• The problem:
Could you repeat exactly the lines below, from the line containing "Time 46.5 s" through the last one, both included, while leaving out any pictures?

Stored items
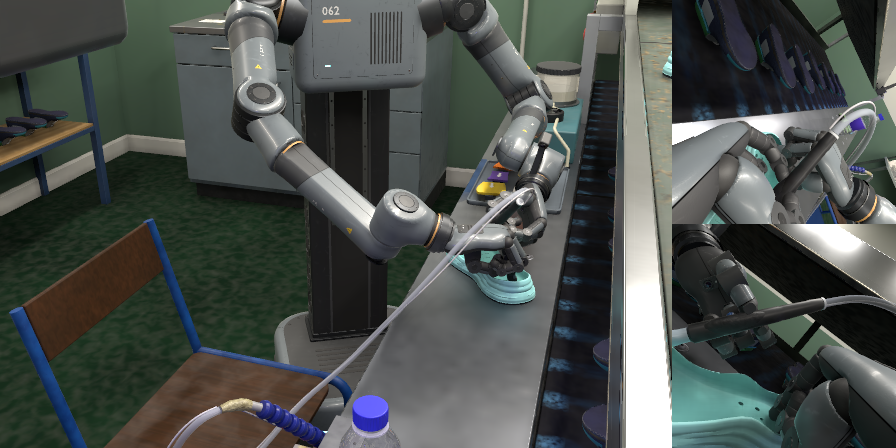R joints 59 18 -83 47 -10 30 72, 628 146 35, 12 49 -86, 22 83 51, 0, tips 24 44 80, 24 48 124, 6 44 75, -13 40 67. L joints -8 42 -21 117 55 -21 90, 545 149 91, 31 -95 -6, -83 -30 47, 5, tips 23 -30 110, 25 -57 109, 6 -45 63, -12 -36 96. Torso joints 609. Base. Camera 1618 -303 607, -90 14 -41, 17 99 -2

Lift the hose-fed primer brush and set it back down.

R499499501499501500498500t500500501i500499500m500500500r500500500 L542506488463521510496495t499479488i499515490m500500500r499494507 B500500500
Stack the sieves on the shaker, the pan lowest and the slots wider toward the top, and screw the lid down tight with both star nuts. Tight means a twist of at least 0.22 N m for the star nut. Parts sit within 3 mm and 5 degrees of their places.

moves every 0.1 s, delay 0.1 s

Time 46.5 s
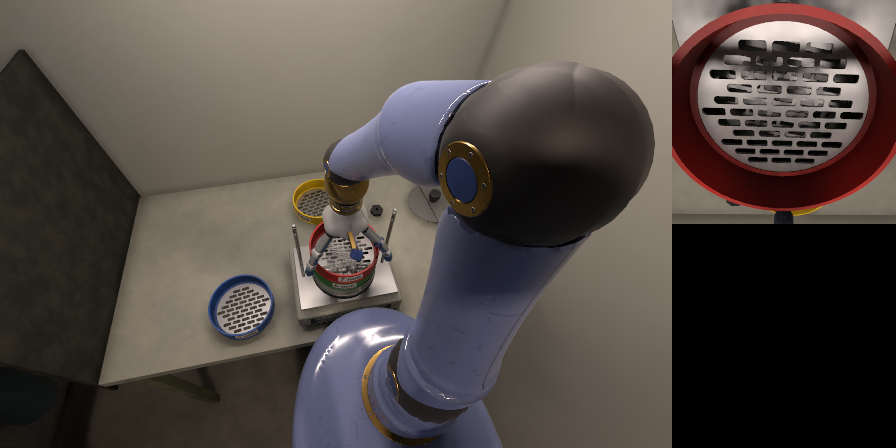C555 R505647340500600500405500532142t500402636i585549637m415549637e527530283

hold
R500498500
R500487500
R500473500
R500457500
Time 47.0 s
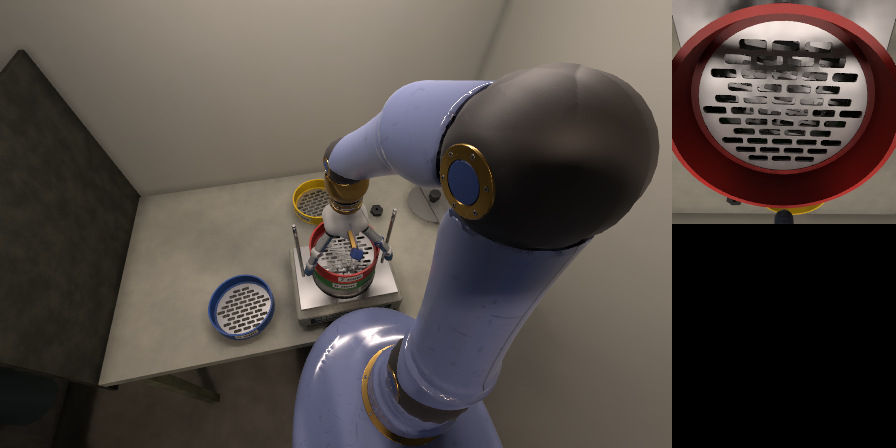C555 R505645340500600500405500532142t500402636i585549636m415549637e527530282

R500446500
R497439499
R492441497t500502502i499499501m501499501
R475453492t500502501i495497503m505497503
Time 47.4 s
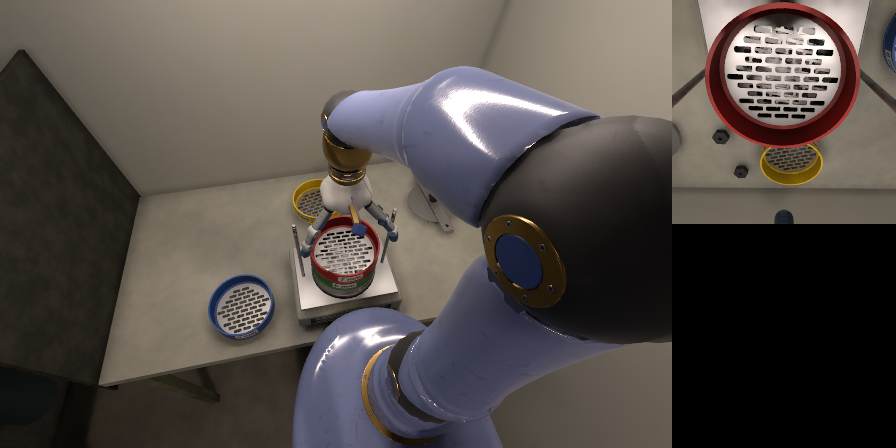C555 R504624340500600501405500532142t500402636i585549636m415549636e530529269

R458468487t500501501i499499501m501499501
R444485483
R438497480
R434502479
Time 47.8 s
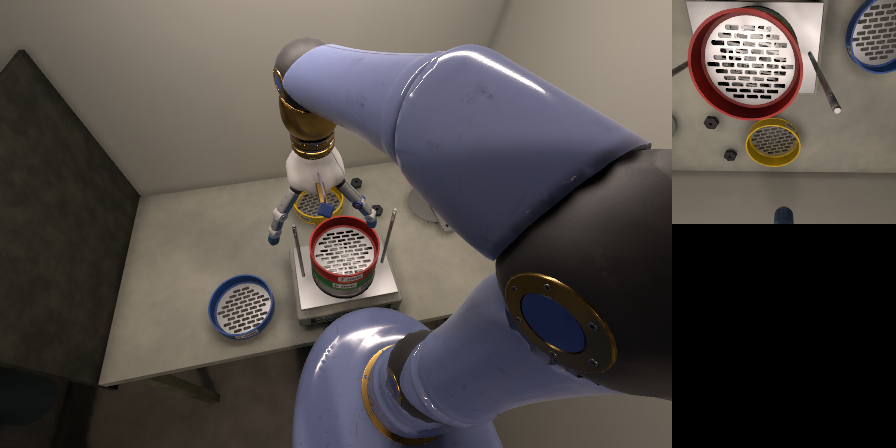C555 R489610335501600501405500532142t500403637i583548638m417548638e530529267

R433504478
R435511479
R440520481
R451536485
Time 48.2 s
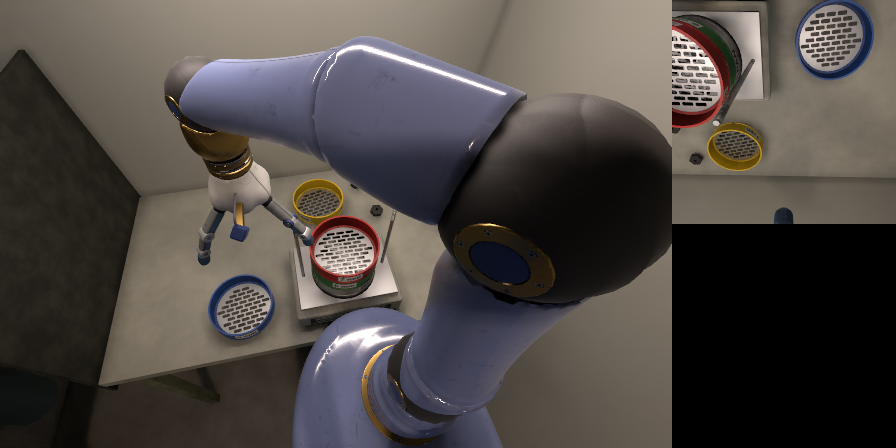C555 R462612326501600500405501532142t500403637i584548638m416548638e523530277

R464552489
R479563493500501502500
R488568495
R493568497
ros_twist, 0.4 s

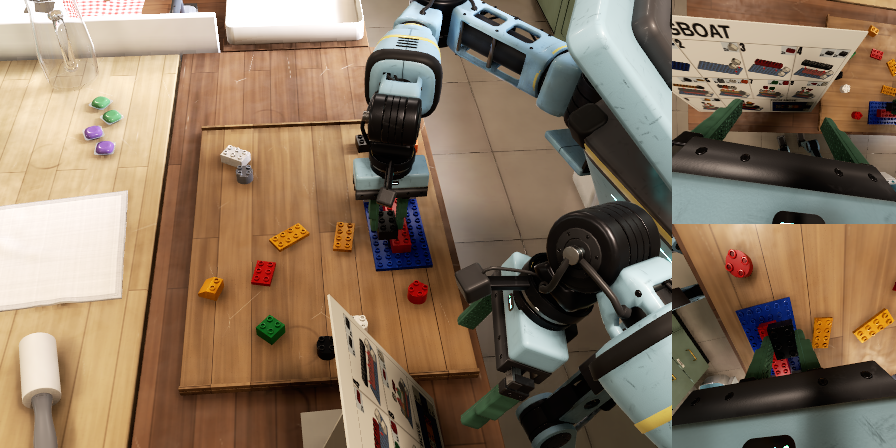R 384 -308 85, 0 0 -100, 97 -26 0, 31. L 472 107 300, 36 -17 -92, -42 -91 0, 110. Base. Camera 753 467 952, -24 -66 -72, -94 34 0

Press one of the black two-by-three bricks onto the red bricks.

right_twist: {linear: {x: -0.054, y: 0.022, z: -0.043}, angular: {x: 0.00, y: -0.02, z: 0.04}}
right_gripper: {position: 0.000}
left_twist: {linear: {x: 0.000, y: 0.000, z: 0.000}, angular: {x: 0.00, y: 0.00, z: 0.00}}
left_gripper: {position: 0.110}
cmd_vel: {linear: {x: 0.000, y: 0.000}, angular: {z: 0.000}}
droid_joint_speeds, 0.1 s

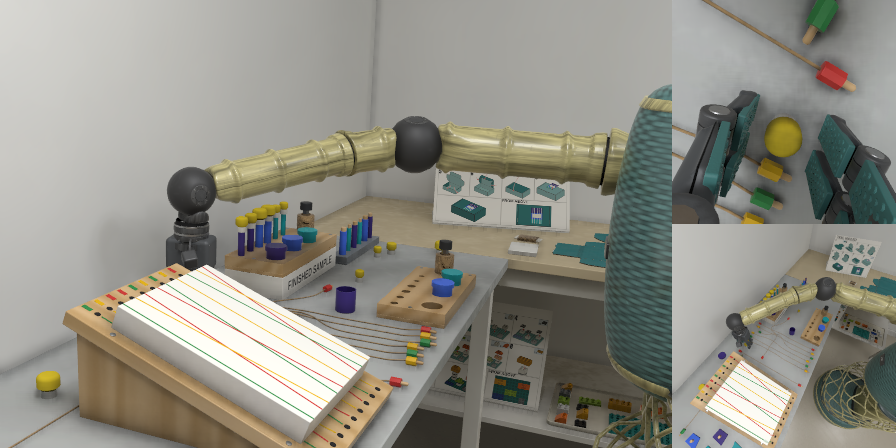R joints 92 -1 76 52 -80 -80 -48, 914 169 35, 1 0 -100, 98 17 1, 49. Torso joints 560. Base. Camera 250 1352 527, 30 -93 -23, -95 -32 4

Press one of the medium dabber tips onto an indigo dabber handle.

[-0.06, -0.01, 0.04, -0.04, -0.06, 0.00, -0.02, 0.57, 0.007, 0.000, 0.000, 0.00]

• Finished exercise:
Time 46.5 s
C555 R505647340500600500405500532142t500402636i585549637m415549637e527530283

hold
R500498500
R500487500
R500473500
R500457500
Time 47.0 s
C555 R505645340500600500405500532142t500402636i585549636m415549637e527530282

R500446500
R497439499
R492441497t500502502i499499501m501499501
R475453492t500502501i495497503m505497503
Time 47.4 s
C555 R504624340500600501405500532142t500402636i585549636m415549636e530529269

R458468487t500501501i499499501m501499501
R444485483
R438497480
R434502479
Time 47.8 s
C555 R489610335501600501405500532142t500403637i583548638m417548638e530529267

R433504478
R435511479
R440520481
R451536485
Time 48.2 s
C555 R462612326501600500405501532142t500403637i584548638m416548638e523530277

R464552489
R479563493500501502500
R488568495
R493568497
ros_twist, 0.4 s

R 384 -308 85, 0 0 -100, 97 -26 0, 31. L 472 107 300, 36 -17 -92, -42 -91 0, 110. Base. Camera 753 467 952, -24 -66 -72, -94 34 0

Press one of the black two-by-three bricks onto the red bricks.

right_twist: {linear: {x: -0.054, y: 0.022, z: -0.043}, angular: {x: 0.00, y: -0.02, z: 0.04}}
right_gripper: {position: 0.000}
left_twist: {linear: {x: 0.000, y: 0.000, z: 0.000}, angular: {x: 0.00, y: 0.00, z: 0.00}}
left_gripper: {position: 0.110}
cmd_vel: {linear: {x: 0.000, y: 0.000}, angular: {z: 0.000}}
droid_joint_speeds, 0.1 s

R joints 92 -1 76 52 -80 -80 -48, 914 169 35, 1 0 -100, 98 17 1, 49. Torso joints 560. Base. Camera 250 1352 527, 30 -93 -23, -95 -32 4

Press one of the medium dabber tips onto an indigo dabber handle.

[-0.06, -0.01, 0.04, -0.04, -0.06, 0.00, -0.02, 0.57, 0.007, 0.000, 0.000, 0.00]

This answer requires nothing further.